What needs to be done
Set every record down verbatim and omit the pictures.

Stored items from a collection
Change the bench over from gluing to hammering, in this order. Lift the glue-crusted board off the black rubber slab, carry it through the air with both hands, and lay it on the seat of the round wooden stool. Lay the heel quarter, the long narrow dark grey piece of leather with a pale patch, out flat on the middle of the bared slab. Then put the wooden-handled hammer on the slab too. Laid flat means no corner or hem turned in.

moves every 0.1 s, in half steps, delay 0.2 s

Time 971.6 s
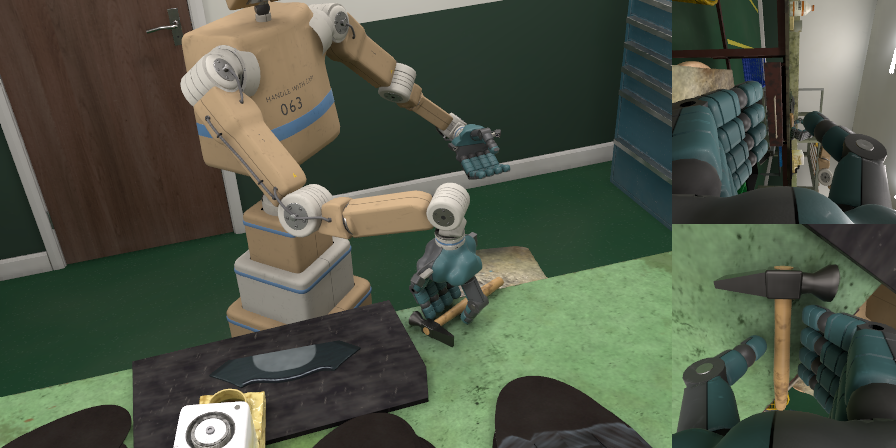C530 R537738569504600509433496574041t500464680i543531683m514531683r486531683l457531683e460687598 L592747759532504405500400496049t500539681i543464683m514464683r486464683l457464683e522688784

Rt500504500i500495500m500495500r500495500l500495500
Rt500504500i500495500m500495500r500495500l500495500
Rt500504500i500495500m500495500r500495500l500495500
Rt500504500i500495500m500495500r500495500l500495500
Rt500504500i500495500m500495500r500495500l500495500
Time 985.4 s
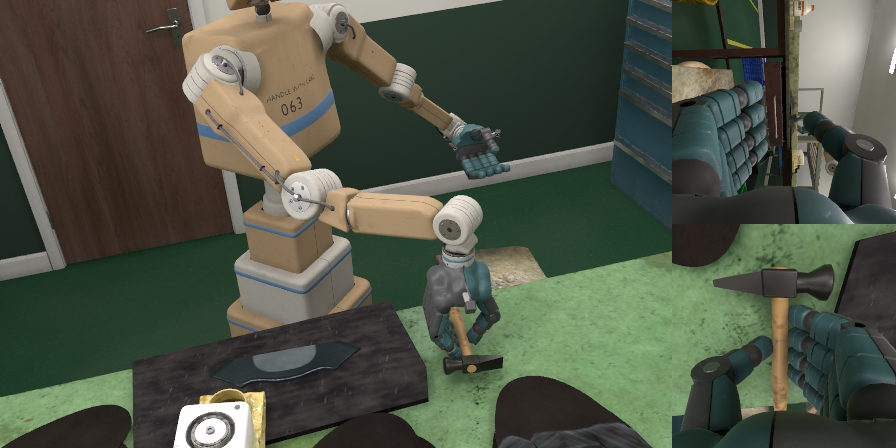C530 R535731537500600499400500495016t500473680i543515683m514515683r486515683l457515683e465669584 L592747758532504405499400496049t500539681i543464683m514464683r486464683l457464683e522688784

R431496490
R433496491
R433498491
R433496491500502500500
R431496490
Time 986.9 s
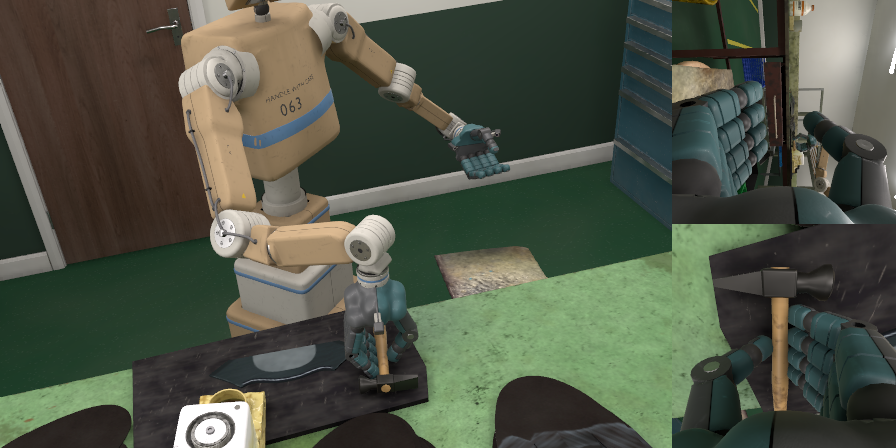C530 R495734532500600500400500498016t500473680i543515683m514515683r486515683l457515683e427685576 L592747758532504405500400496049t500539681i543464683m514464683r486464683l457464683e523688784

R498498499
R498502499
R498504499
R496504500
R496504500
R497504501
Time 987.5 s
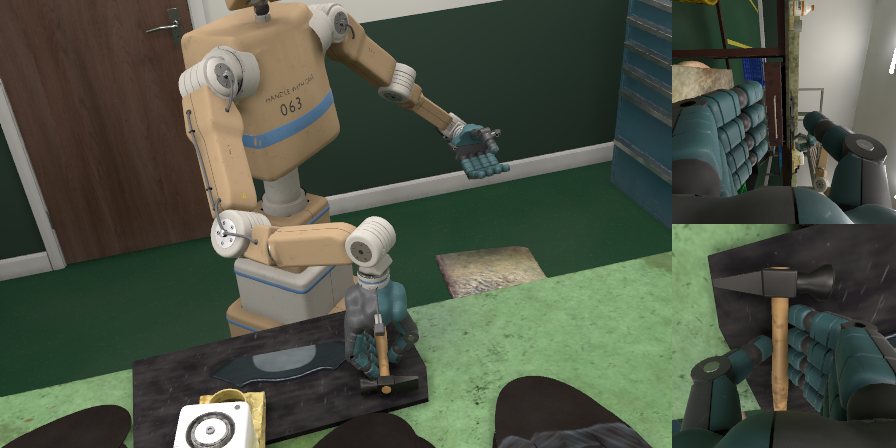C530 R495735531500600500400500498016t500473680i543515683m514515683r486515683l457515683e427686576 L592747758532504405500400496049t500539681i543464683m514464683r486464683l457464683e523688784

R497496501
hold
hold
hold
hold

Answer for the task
Change the bench over from gluing to hammering, in this order. Lift the glue-crusted board off the black rubber slab, carry it through the air with both hands, and lay it on the seat of the round wooden stool. Lay the heel quarter, the long narrow dark grey piece of leather with a pale patch, out flat on the middle of the bared slab. Then put the wooden-handled hammer on the slab too. Laid flat means no corner or hem turned in.

moves every 0.1 s, in half steps, delay 0.2 s

Time 971.6 s
C530 R537738569504600509433496574041t500464680i543531683m514531683r486531683l457531683e460687598 L592747759532504405500400496049t500539681i543464683m514464683r486464683l457464683e522688784

Rt500504500i500495500m500495500r500495500l500495500
Rt500504500i500495500m500495500r500495500l500495500
Rt500504500i500495500m500495500r500495500l500495500
Rt500504500i500495500m500495500r500495500l500495500
Rt500504500i500495500m500495500r500495500l500495500
Time 985.4 s
C530 R535731537500600499400500495016t500473680i543515683m514515683r486515683l457515683e465669584 L592747758532504405499400496049t500539681i543464683m514464683r486464683l457464683e522688784

R431496490
R433496491
R433498491
R433496491500502500500
R431496490
Time 986.9 s
C530 R495734532500600500400500498016t500473680i543515683m514515683r486515683l457515683e427685576 L592747758532504405500400496049t500539681i543464683m514464683r486464683l457464683e523688784

R498498499
R498502499
R498504499
R496504500
R496504500
R497504501
Time 987.5 s
C530 R495735531500600500400500498016t500473680i543515683m514515683r486515683l457515683e427686576 L592747758532504405500400496049t500539681i543464683m514464683r486464683l457464683e523688784

R497496501
hold
hold
hold
hold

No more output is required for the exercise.